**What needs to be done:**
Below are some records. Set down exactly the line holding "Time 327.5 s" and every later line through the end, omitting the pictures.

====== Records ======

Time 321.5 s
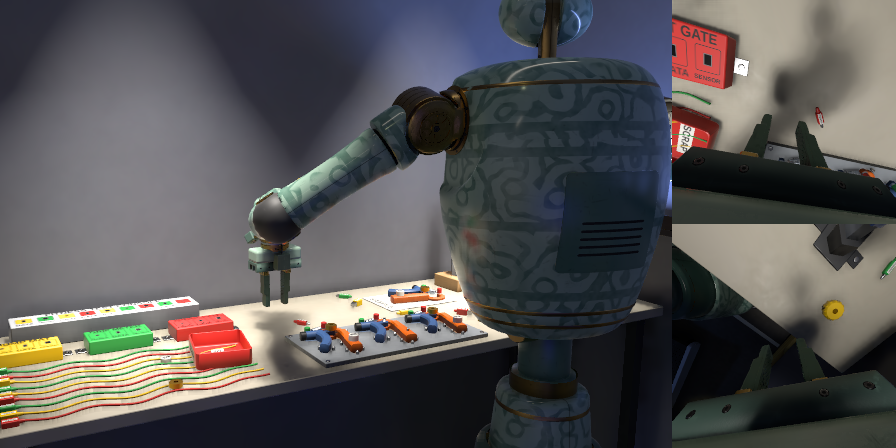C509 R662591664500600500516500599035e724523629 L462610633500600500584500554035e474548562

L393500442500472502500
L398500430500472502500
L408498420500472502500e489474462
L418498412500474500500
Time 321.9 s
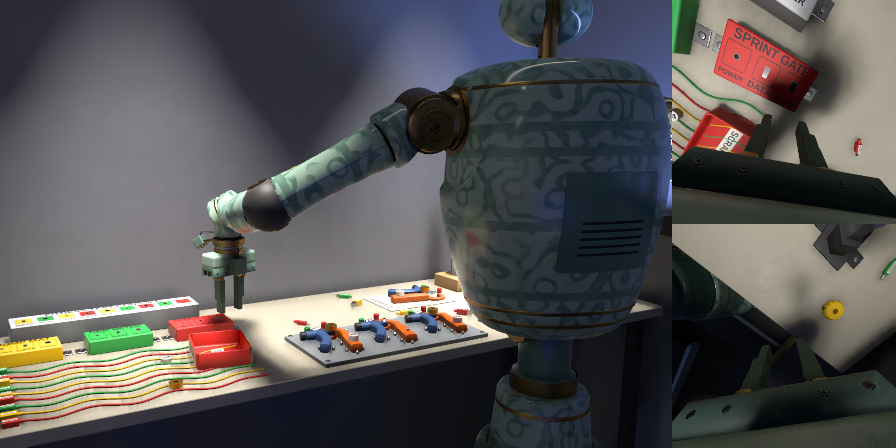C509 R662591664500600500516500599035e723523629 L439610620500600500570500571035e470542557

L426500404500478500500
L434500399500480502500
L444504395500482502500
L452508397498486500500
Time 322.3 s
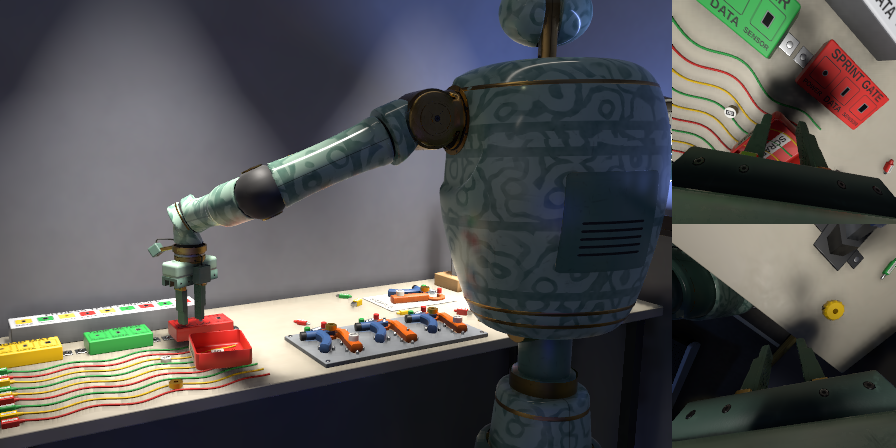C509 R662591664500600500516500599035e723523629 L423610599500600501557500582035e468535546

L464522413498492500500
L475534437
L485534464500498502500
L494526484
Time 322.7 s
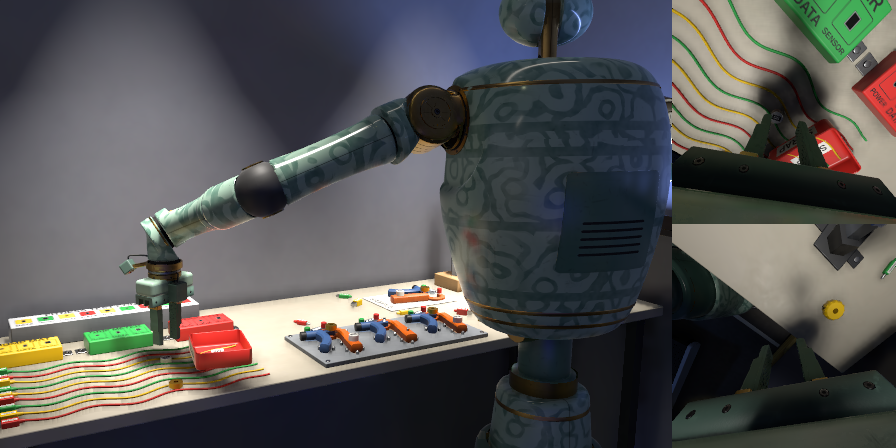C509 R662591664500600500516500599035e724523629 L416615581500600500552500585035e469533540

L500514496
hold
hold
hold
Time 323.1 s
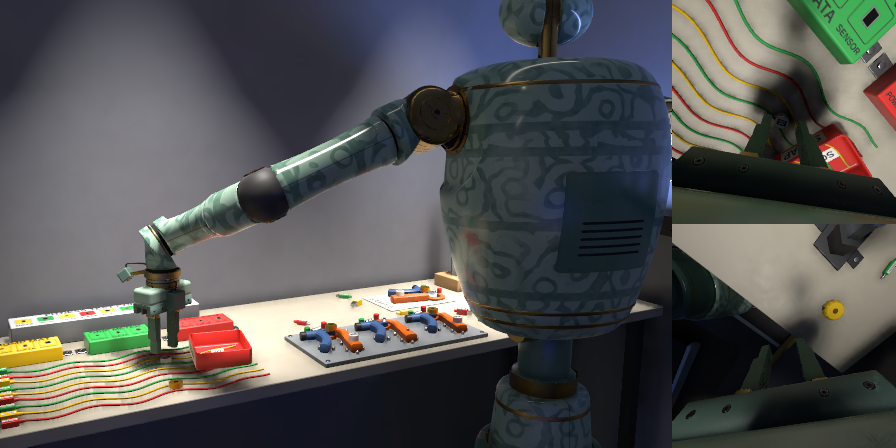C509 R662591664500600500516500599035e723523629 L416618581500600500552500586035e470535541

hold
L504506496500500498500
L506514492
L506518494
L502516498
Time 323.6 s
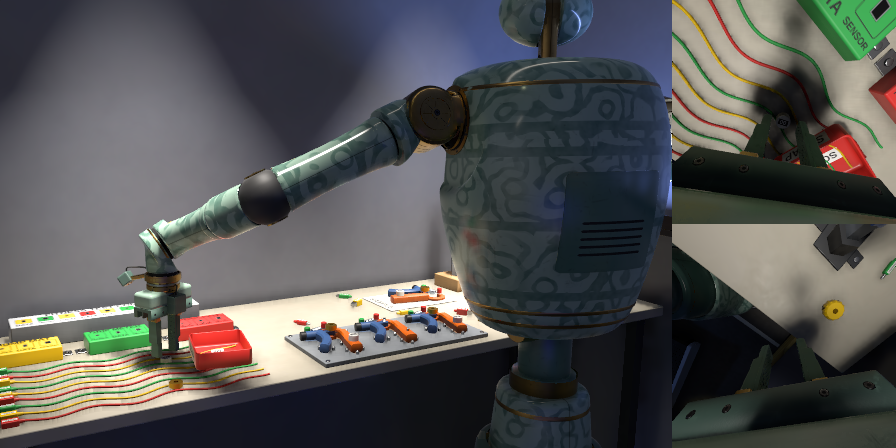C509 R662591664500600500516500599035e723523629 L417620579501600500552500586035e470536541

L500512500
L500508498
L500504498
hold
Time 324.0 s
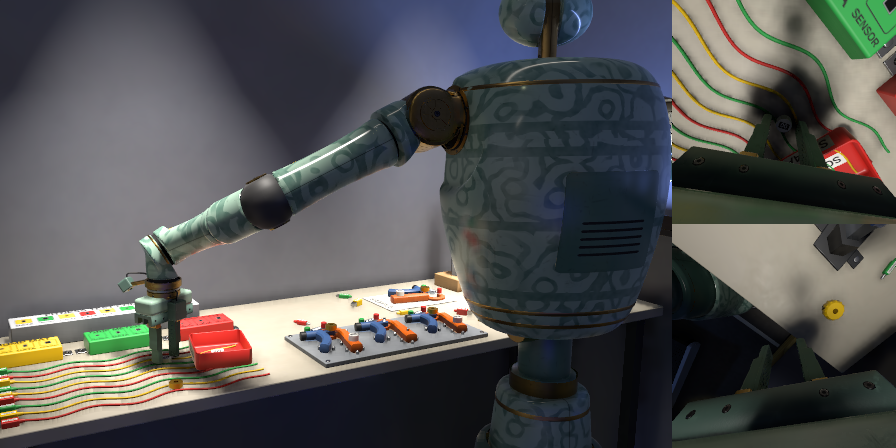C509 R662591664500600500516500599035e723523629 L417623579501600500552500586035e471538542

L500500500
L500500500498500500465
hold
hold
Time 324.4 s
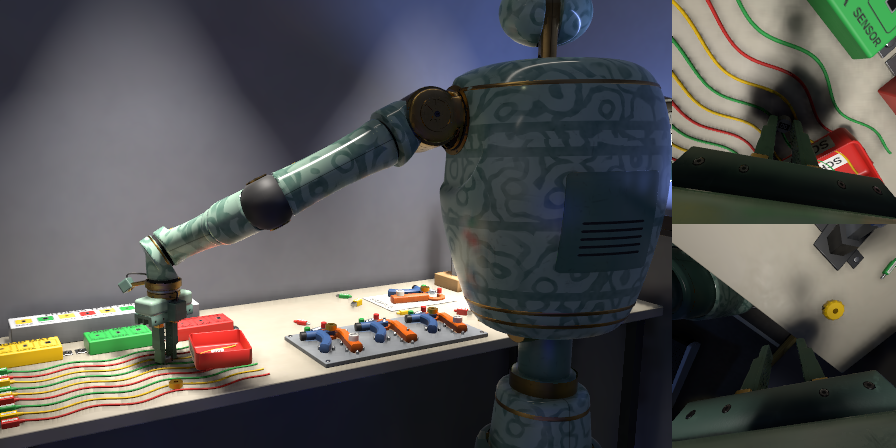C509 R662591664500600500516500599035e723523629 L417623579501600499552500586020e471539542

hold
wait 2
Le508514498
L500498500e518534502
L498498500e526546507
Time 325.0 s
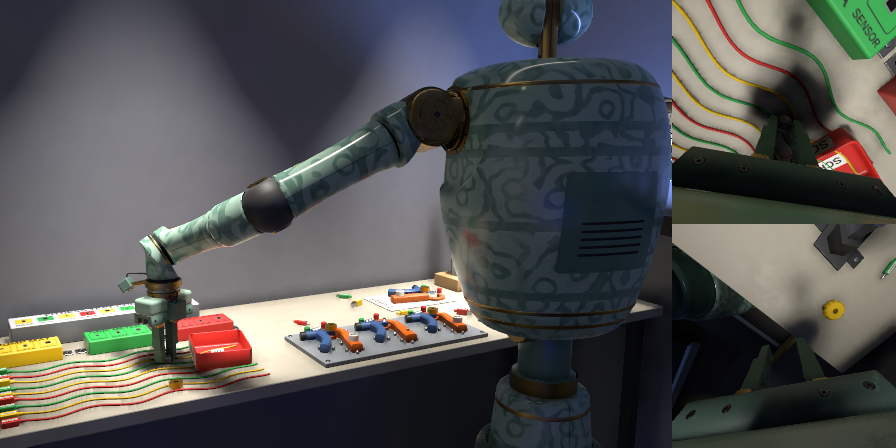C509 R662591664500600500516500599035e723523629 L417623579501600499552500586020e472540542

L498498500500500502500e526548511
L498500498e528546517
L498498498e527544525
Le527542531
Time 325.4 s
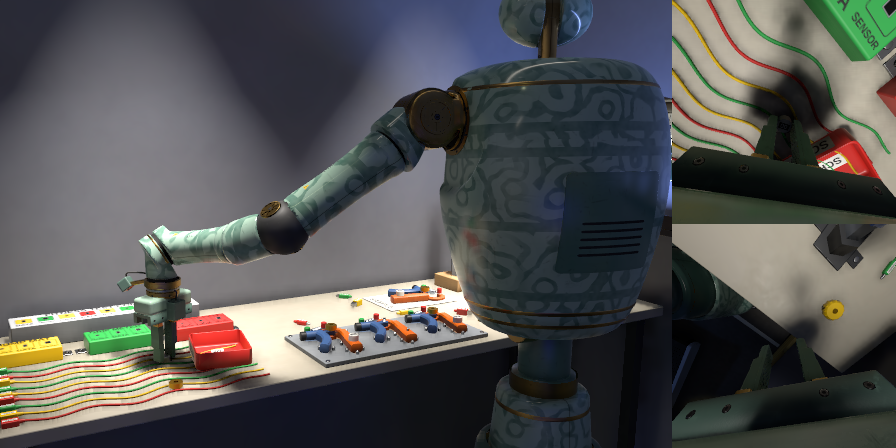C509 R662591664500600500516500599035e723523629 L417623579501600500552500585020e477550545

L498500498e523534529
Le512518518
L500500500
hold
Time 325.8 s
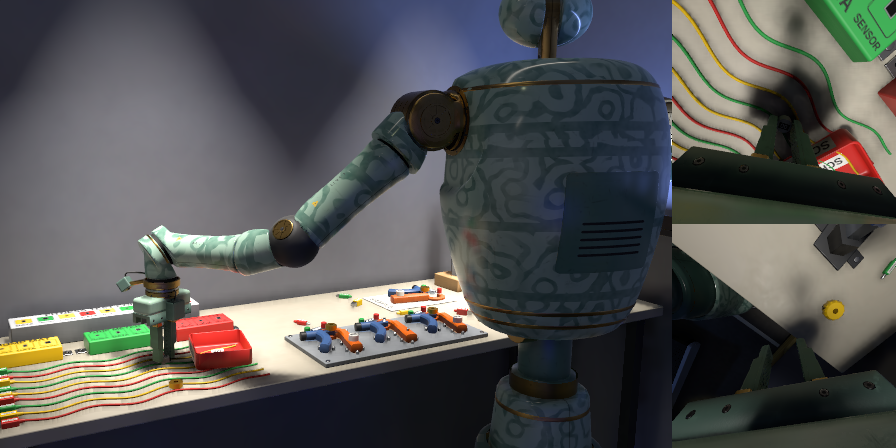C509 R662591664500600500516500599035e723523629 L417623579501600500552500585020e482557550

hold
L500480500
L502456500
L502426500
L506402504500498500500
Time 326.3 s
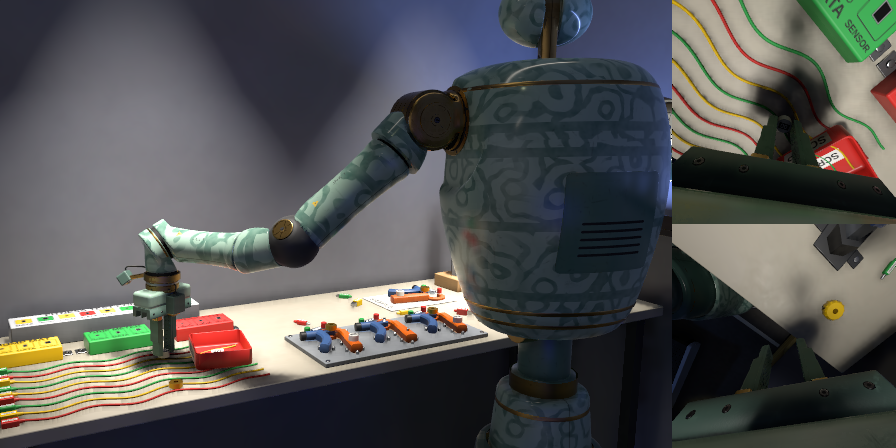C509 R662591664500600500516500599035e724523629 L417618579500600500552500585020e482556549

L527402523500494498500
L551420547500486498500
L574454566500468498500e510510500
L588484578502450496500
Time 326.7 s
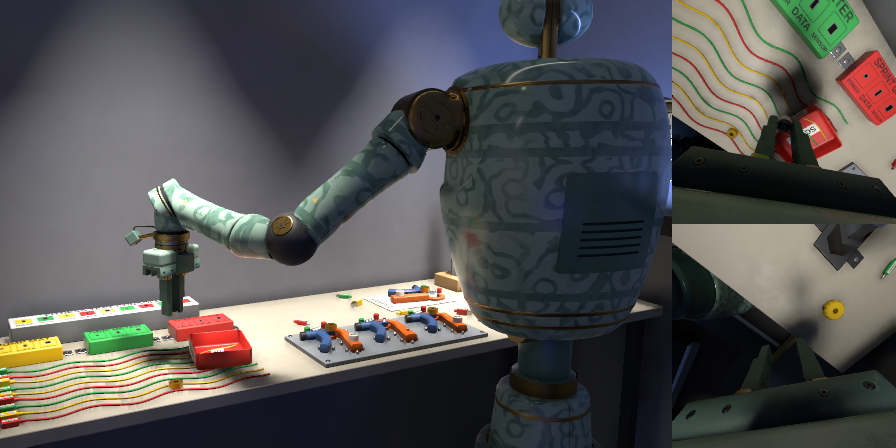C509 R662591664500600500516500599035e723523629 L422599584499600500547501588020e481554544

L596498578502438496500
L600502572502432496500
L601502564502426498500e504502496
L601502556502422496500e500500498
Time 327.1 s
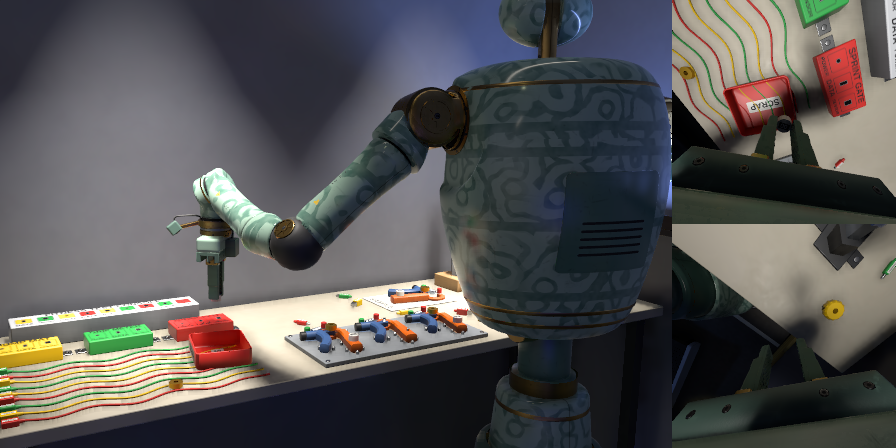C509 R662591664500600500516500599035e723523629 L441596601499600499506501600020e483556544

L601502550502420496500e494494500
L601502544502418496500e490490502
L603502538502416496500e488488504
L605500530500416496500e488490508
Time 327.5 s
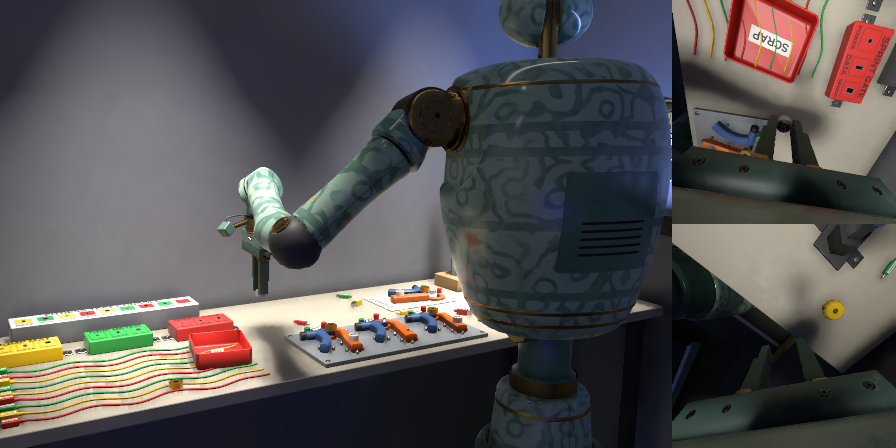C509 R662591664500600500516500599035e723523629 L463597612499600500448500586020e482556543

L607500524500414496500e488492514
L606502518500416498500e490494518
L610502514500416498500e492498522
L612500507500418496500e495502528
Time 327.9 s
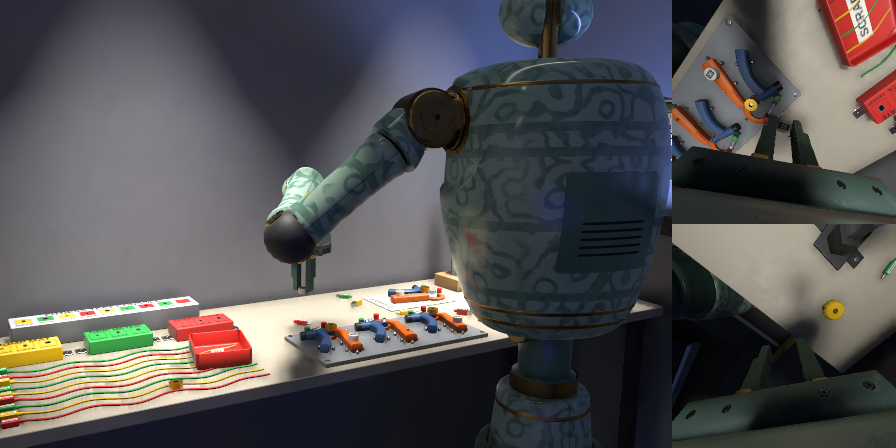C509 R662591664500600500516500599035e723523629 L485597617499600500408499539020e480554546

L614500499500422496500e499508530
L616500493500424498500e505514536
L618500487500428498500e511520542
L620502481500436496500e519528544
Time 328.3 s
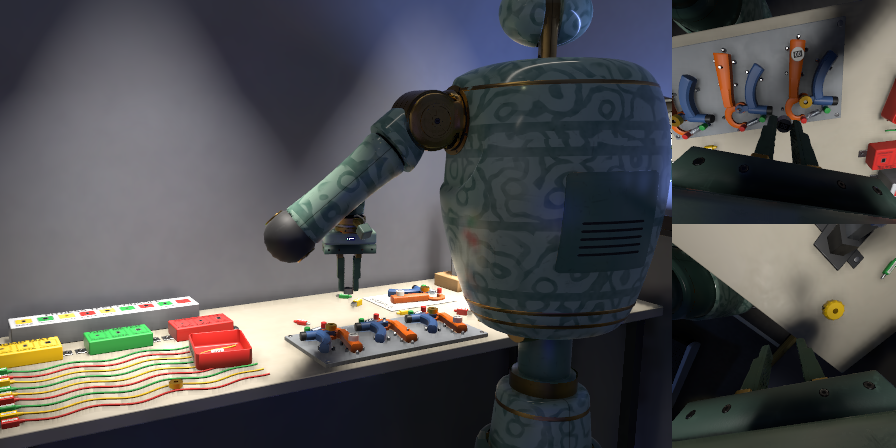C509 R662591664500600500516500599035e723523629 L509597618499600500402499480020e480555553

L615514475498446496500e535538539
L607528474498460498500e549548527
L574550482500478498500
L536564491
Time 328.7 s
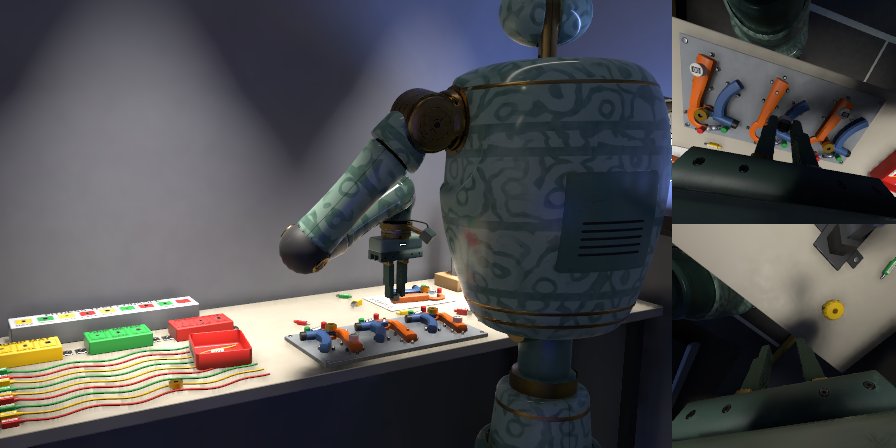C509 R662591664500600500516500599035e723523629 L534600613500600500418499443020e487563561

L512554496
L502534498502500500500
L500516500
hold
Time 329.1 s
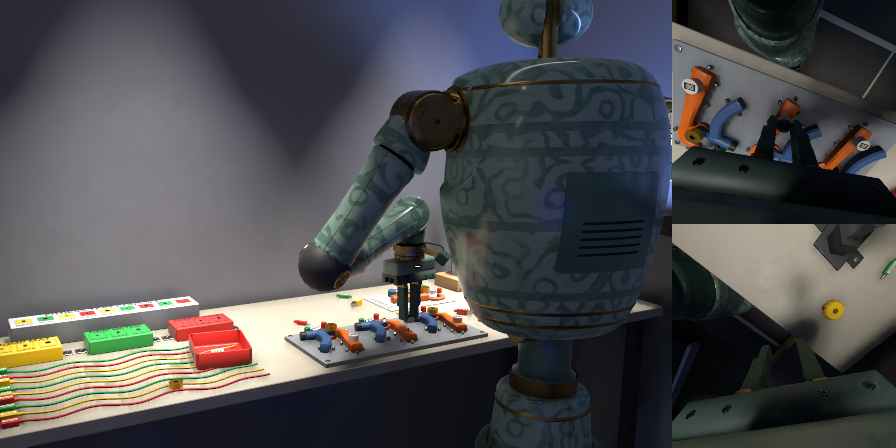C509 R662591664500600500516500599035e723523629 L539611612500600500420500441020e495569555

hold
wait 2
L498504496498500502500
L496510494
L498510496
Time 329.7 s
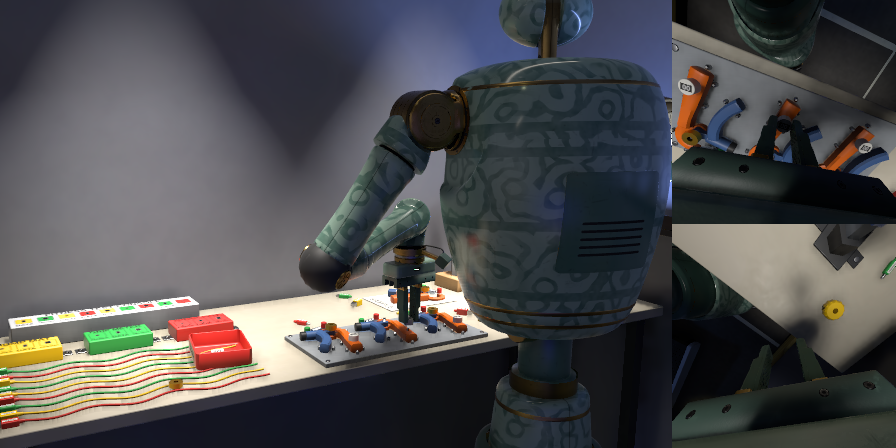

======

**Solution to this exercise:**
Time 327.5 s
C509 R662591664500600500516500599035e723523629 L463597612499600500448500586020e482556543

L607500524500414496500e488492514
L606502518500416498500e490494518
L610502514500416498500e492498522
L612500507500418496500e495502528
Time 327.9 s
C509 R662591664500600500516500599035e723523629 L485597617499600500408499539020e480554546

L614500499500422496500e499508530
L616500493500424498500e505514536
L618500487500428498500e511520542
L620502481500436496500e519528544
Time 328.3 s
C509 R662591664500600500516500599035e723523629 L509597618499600500402499480020e480555553

L615514475498446496500e535538539
L607528474498460498500e549548527
L574550482500478498500
L536564491
Time 328.7 s
C509 R662591664500600500516500599035e723523629 L534600613500600500418499443020e487563561

L512554496
L502534498502500500500
L500516500
hold
Time 329.1 s
C509 R662591664500600500516500599035e723523629 L539611612500600500420500441020e495569555

hold
wait 2
L498504496498500502500
L496510494
L498510496
Time 329.7 s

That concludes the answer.